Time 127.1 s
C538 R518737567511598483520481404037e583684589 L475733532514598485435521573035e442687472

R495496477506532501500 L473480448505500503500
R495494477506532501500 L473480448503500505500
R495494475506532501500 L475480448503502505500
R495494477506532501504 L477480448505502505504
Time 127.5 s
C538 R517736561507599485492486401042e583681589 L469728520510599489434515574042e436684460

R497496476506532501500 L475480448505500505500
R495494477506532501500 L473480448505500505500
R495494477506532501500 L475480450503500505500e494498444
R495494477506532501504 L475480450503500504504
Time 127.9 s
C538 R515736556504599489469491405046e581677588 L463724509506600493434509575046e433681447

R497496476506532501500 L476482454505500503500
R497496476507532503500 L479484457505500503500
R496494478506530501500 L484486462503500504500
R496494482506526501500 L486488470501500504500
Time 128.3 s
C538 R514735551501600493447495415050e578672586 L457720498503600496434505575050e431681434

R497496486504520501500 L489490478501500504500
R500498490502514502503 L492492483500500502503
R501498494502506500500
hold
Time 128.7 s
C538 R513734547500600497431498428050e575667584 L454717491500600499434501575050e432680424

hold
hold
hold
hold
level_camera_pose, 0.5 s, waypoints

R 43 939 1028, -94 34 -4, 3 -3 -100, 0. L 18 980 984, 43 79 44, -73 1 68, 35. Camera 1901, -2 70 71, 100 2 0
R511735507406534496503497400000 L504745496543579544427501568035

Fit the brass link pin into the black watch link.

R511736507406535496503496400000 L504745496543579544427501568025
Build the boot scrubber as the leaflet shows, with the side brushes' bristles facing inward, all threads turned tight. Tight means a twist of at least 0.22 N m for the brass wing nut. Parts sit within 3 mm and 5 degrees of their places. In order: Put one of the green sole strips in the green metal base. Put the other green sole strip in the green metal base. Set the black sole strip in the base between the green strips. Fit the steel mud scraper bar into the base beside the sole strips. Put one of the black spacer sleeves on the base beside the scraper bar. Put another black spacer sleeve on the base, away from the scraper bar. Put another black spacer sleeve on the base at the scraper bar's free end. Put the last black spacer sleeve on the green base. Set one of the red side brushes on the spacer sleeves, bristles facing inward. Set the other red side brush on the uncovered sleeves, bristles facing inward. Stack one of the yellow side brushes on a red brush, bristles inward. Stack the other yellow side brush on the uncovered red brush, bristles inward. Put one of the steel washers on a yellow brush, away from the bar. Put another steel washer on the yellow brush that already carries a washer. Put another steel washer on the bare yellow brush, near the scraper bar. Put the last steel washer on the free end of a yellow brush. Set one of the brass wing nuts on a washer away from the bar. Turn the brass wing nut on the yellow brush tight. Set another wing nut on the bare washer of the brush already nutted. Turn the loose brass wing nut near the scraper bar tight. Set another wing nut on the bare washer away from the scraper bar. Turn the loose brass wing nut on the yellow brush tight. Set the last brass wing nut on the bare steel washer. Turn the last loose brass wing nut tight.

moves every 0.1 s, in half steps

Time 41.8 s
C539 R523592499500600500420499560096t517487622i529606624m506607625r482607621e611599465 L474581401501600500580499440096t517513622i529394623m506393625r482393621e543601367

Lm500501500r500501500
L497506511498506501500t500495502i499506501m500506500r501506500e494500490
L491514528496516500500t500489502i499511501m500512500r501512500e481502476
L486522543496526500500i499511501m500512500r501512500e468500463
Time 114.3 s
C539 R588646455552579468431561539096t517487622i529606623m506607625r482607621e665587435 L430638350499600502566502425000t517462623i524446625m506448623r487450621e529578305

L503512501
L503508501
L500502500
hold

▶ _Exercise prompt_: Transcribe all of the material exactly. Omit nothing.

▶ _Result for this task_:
Time 127.1 s
C538 R518737567511598483520481404037e583684589 L475733532514598485435521573035e442687472

R495496477506532501500 L473480448505500503500
R495494477506532501500 L473480448503500505500
R495494475506532501500 L475480448503502505500
R495494477506532501504 L477480448505502505504
Time 127.5 s
C538 R517736561507599485492486401042e583681589 L469728520510599489434515574042e436684460

R497496476506532501500 L475480448505500505500
R495494477506532501500 L473480448505500505500
R495494477506532501500 L475480450503500505500e494498444
R495494477506532501504 L475480450503500504504
Time 127.9 s
C538 R515736556504599489469491405046e581677588 L463724509506600493434509575046e433681447

R497496476506532501500 L476482454505500503500
R497496476507532503500 L479484457505500503500
R496494478506530501500 L484486462503500504500
R496494482506526501500 L486488470501500504500
Time 128.3 s
C538 R514735551501600493447495415050e578672586 L457720498503600496434505575050e431681434

R497496486504520501500 L489490478501500504500
R500498490502514502503 L492492483500500502503
R501498494502506500500
hold
Time 128.7 s
C538 R513734547500600497431498428050e575667584 L454717491500600499434501575050e432680424

hold
hold
hold
hold
level_camera_pose, 0.5 s, waypoints

R 43 939 1028, -94 34 -4, 3 -3 -100, 0. L 18 980 984, 43 79 44, -73 1 68, 35. Camera 1901, -2 70 71, 100 2 0
R511735507406534496503497400000 L504745496543579544427501568035

Fit the brass link pin into the black watch link.

R511736507406535496503496400000 L504745496543579544427501568025
Build the boot scrubber as the leaflet shows, with the side brushes' bristles facing inward, all threads turned tight. Tight means a twist of at least 0.22 N m for the brass wing nut. Parts sit within 3 mm and 5 degrees of their places. In order: Put one of the green sole strips in the green metal base. Put the other green sole strip in the green metal base. Set the black sole strip in the base between the green strips. Fit the steel mud scraper bar into the base beside the sole strips. Put one of the black spacer sleeves on the base beside the scraper bar. Put another black spacer sleeve on the base, away from the scraper bar. Put another black spacer sleeve on the base at the scraper bar's free end. Put the last black spacer sleeve on the green base. Set one of the red side brushes on the spacer sleeves, bristles facing inward. Set the other red side brush on the uncovered sleeves, bristles facing inward. Stack one of the yellow side brushes on a red brush, bristles inward. Stack the other yellow side brush on the uncovered red brush, bristles inward. Put one of the steel washers on a yellow brush, away from the bar. Put another steel washer on the yellow brush that already carries a washer. Put another steel washer on the bare yellow brush, near the scraper bar. Put the last steel washer on the free end of a yellow brush. Set one of the brass wing nuts on a washer away from the bar. Turn the brass wing nut on the yellow brush tight. Set another wing nut on the bare washer of the brush already nutted. Turn the loose brass wing nut near the scraper bar tight. Set another wing nut on the bare washer away from the scraper bar. Turn the loose brass wing nut on the yellow brush tight. Set the last brass wing nut on the bare steel washer. Turn the last loose brass wing nut tight.

moves every 0.1 s, in half steps

Time 41.8 s
C539 R523592499500600500420499560096t517487622i529606624m506607625r482607621e611599465 L474581401501600500580499440096t517513622i529394623m506393625r482393621e543601367

Lm500501500r500501500
L497506511498506501500t500495502i499506501m500506500r501506500e494500490
L491514528496516500500t500489502i499511501m500512500r501512500e481502476
L486522543496526500500i499511501m500512500r501512500e468500463
Time 114.3 s
C539 R588646455552579468431561539096t517487622i529606623m506607625r482607621e665587435 L430638350499600502566502425000t517462623i524446625m506448623r487450621e529578305

L503512501
L503508501
L500502500
hold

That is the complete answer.